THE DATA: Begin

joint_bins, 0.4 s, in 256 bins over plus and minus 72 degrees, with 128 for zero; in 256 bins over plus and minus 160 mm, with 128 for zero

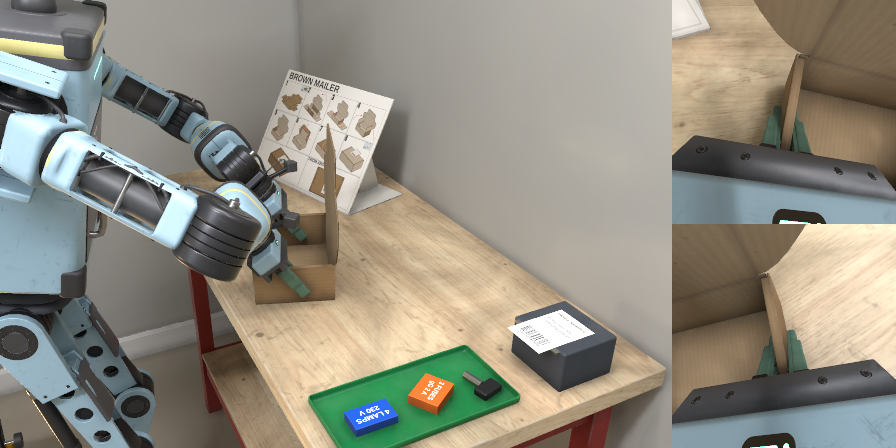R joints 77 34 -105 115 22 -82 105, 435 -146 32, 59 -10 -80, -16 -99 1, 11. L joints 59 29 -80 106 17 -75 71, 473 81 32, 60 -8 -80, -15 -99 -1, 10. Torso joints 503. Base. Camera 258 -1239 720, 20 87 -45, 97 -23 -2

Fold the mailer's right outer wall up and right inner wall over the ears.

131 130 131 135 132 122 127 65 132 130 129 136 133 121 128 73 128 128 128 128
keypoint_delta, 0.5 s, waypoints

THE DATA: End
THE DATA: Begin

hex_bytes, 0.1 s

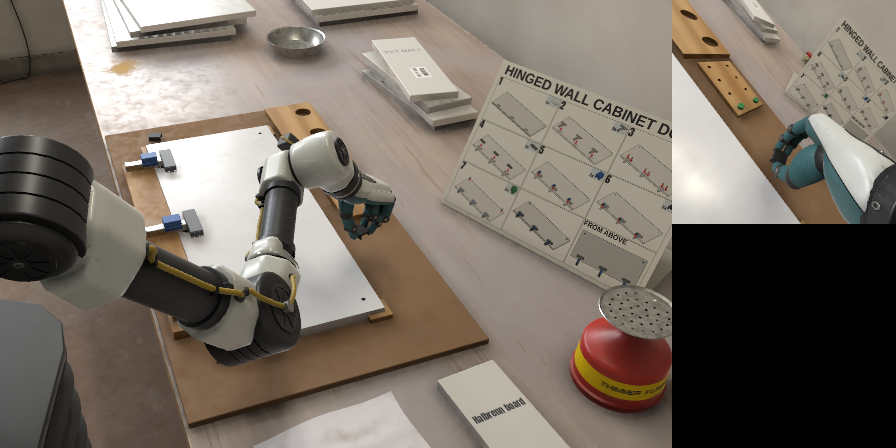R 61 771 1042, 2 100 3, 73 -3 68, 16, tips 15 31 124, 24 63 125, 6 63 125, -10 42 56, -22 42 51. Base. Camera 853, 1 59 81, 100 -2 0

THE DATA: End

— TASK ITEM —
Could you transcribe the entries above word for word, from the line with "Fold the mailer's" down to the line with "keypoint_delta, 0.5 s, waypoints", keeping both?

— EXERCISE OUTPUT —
Fold the mailer's right outer wall up and right inner wall over the ears.

131 130 131 135 132 122 127 65 132 130 129 136 133 121 128 73 128 128 128 128
keypoint_delta, 0.5 s, waypoints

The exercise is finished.